Starring Adam Sandler, Emmanuelle Chriqui, and John Turturro. Rated 14A.
In You Don’t Mess With the Zohan, a reinvigorated Adam Sandler plunges wholeheartedly into the title role of an Israeli commando who wishes everybody could just get along. Nobody hassles him about his Daisy Duke–style cutoffs and a mop top that went out with Gino Vanelli. Maybe it’s because the super-nimble Zohan can do everything from kicking through walls to catching flying bullets with his teeth. (Don’t even ask what he can do with his freakishly agile buttocks.) The problem? Zohan is burned-out from all the meaningless violence. His dream is to become a hairstylist. So he fakes his own death, moves to Manhattan, and tries to get a job at a major salon.
The only salon owner who’ll take a chance on Zohan is Dalia (Emmanuelle Chriqui), a sweet Palestinian hottie whose modest business is barely surviving. It doesn’t take long for Zohan to charm Dalia’s elderly clientele. Soon he’s turning a quick wash and snip into sizzling foreplay and—shades of The Producers—treating eager female pensioners to a little bonus shtupping. Before long, the blue-rinse set is lining up for service.

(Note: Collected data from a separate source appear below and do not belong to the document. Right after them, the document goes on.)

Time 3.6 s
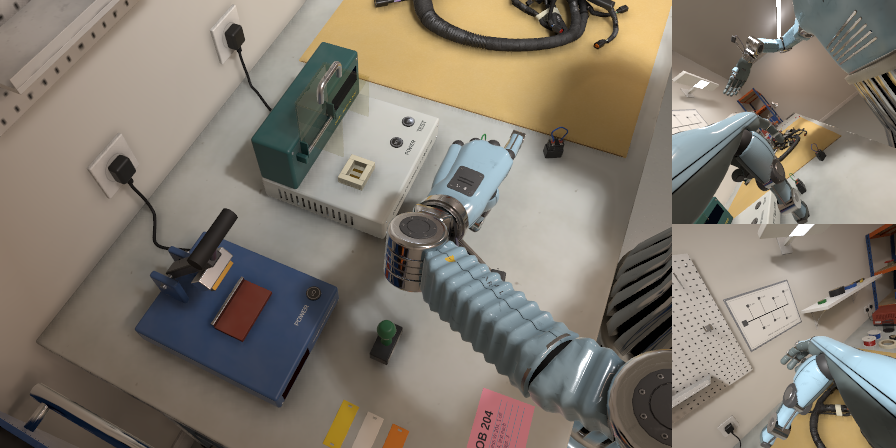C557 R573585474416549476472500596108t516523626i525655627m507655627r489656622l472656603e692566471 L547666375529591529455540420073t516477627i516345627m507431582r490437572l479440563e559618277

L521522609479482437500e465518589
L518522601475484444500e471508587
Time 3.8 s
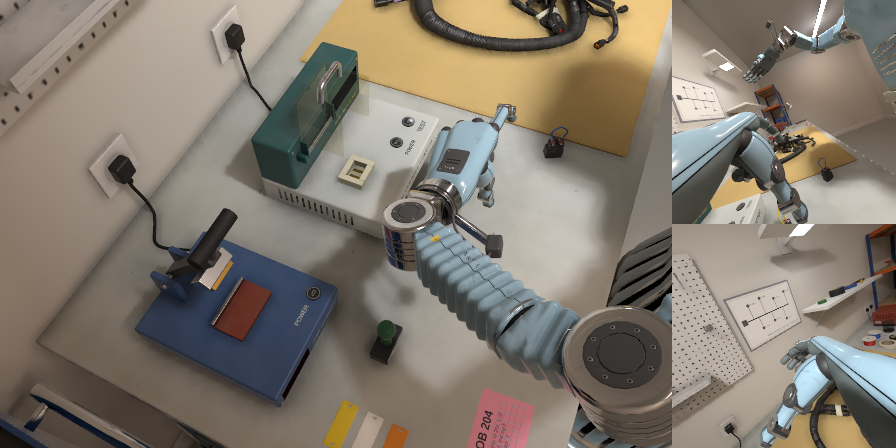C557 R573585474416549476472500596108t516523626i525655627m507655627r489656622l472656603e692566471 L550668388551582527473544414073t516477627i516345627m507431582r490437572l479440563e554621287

Things get complicated when a conniving real-estate magnate sets his sights on redeveloping Dalia’s neighbourhood just as Zohan’s new life is disrupted by his former nemesis, the Phantom (a perfectly cast John Turturro). Although there’s a low-key message of brotherhood that peeks out between laughs, director Dennis Dugan keeps things cheerfully vulgar. At best, the script—credited to Sandler, Saturday Night Live writer-animator Robert Smigel, and current Hollywood golden boy Judd Apatow—is a bit like what you’d get if Mel Brooks rewrote Shampoo. Not too shabby. But even at its most self-indulgent—much of the humour is aimed squarely at the crotch—this is easily Adam Sandler’s most ingratiating movie in years.